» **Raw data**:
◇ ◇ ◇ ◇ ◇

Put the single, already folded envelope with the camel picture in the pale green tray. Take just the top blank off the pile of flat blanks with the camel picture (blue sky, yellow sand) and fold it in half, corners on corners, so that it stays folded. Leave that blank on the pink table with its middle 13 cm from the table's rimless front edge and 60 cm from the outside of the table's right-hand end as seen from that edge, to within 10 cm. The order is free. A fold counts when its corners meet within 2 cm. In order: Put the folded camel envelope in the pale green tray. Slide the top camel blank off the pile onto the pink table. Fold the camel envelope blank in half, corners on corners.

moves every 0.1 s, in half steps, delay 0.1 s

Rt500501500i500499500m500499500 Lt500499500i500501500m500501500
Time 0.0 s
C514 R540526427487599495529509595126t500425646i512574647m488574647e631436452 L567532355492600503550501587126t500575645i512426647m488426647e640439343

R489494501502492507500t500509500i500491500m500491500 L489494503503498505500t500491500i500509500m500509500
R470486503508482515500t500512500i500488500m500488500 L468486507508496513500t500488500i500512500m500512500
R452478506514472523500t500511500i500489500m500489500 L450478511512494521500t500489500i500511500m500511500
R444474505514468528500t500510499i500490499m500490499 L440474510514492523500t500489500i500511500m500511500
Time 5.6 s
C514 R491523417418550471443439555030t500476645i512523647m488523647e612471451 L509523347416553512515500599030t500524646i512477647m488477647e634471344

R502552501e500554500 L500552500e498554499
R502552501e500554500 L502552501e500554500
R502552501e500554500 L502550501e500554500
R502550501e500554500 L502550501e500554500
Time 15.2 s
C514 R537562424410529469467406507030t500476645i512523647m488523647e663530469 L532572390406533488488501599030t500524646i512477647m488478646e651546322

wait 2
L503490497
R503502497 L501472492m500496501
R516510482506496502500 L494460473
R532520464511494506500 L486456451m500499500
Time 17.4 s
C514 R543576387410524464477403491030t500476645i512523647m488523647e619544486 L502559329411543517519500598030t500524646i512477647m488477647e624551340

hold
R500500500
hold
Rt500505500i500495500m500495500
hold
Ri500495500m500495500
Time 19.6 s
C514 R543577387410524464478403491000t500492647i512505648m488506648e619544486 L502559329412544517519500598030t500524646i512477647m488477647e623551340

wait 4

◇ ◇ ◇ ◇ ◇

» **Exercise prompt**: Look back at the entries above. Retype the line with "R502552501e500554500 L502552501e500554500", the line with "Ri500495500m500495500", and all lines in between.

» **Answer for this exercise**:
R502552501e500554500 L502552501e500554500
R502552501e500554500 L502550501e500554500
R502550501e500554500 L502550501e500554500
Time 15.2 s
C514 R537562424410529469467406507030t500476645i512523647m488523647e663530469 L532572390406533488488501599030t500524646i512477647m488478646e651546322

wait 2
L503490497
R503502497 L501472492m500496501
R516510482506496502500 L494460473
R532520464511494506500 L486456451m500499500
Time 17.4 s
C514 R543576387410524464477403491030t500476645i512523647m488523647e619544486 L502559329411543517519500598030t500524646i512477647m488477647e624551340

hold
R500500500
hold
Rt500505500i500495500m500495500
hold
Ri500495500m500495500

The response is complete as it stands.